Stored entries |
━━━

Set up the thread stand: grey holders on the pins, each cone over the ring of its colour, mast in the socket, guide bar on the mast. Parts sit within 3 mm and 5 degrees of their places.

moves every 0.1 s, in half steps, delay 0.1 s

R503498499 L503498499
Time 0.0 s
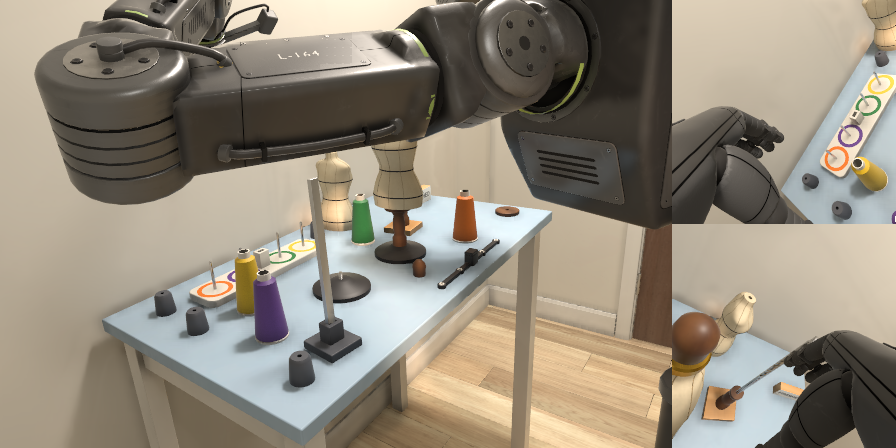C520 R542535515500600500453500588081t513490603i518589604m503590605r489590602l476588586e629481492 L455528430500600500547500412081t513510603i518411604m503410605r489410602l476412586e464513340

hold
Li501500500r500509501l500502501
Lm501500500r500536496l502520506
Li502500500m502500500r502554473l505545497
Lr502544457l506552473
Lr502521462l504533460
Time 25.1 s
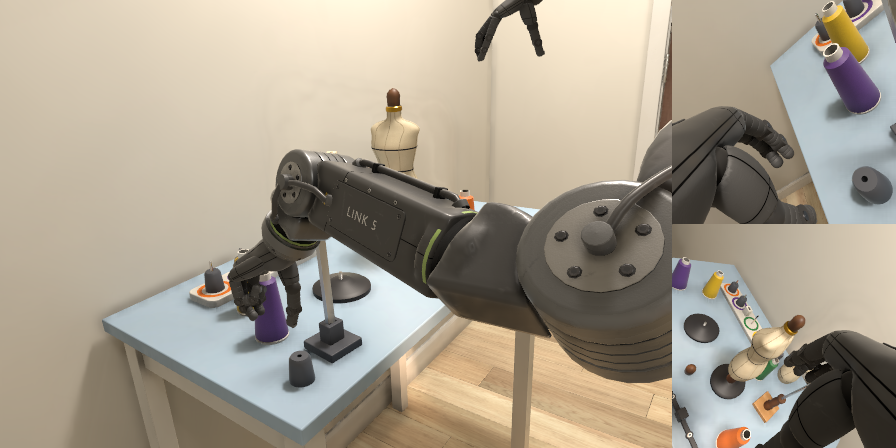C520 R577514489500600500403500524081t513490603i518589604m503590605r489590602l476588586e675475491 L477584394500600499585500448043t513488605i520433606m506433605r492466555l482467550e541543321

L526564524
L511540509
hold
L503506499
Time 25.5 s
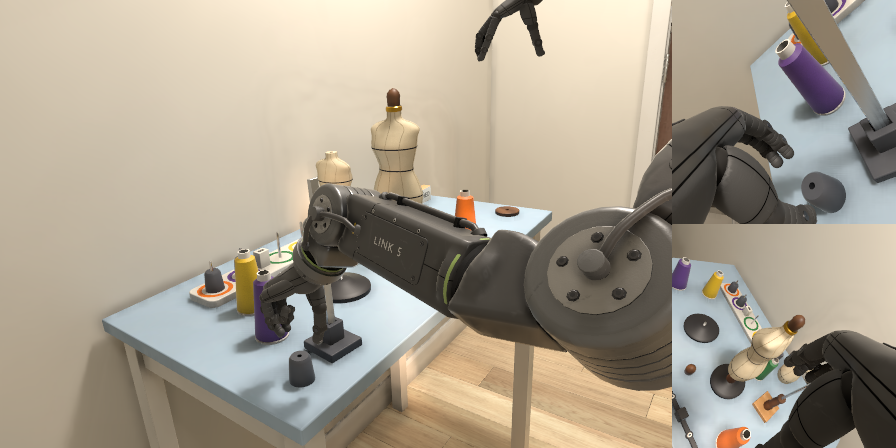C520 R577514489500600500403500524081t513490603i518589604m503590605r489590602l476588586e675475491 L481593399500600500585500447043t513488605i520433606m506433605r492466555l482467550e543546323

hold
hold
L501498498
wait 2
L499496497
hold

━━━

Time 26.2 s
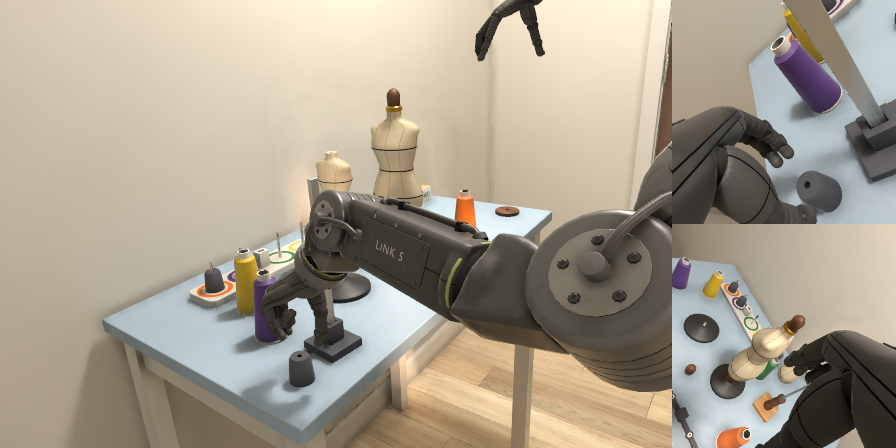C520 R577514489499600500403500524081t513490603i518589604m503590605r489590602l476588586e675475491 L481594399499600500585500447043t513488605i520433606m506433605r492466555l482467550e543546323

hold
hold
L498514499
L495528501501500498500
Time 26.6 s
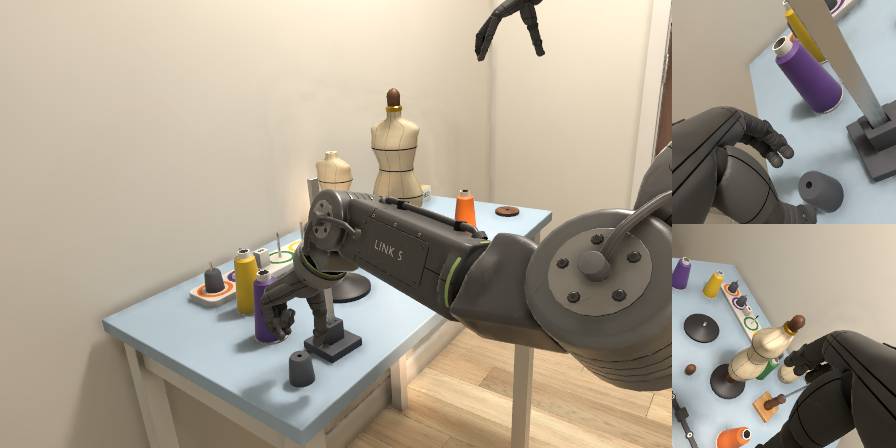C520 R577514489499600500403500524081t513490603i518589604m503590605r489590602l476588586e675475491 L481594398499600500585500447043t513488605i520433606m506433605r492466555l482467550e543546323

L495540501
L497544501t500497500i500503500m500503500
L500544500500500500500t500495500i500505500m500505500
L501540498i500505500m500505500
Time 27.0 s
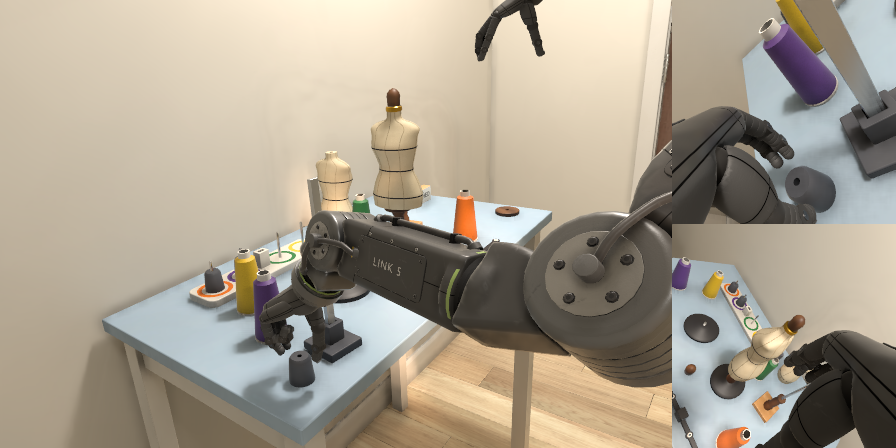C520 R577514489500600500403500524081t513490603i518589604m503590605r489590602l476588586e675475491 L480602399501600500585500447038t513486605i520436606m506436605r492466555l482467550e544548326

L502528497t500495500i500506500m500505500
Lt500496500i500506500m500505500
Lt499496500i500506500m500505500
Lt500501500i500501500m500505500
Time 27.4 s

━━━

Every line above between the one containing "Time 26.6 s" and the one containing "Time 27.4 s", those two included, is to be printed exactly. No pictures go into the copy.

Time 26.6 s
C520 R577514489499600500403500524081t513490603i518589604m503590605r489590602l476588586e675475491 L481594398499600500585500447043t513488605i520433606m506433605r492466555l482467550e543546323

L495540501
L497544501t500497500i500503500m500503500
L500544500500500500500t500495500i500505500m500505500
L501540498i500505500m500505500
Time 27.0 s
C520 R577514489500600500403500524081t513490603i518589604m503590605r489590602l476588586e675475491 L480602399501600500585500447038t513486605i520436606m506436605r492466555l482467550e544548326

L502528497t500495500i500506500m500505500
Lt500496500i500506500m500505500
Lt499496500i500506500m500505500
Lt500501500i500501500m500505500
Time 27.4 s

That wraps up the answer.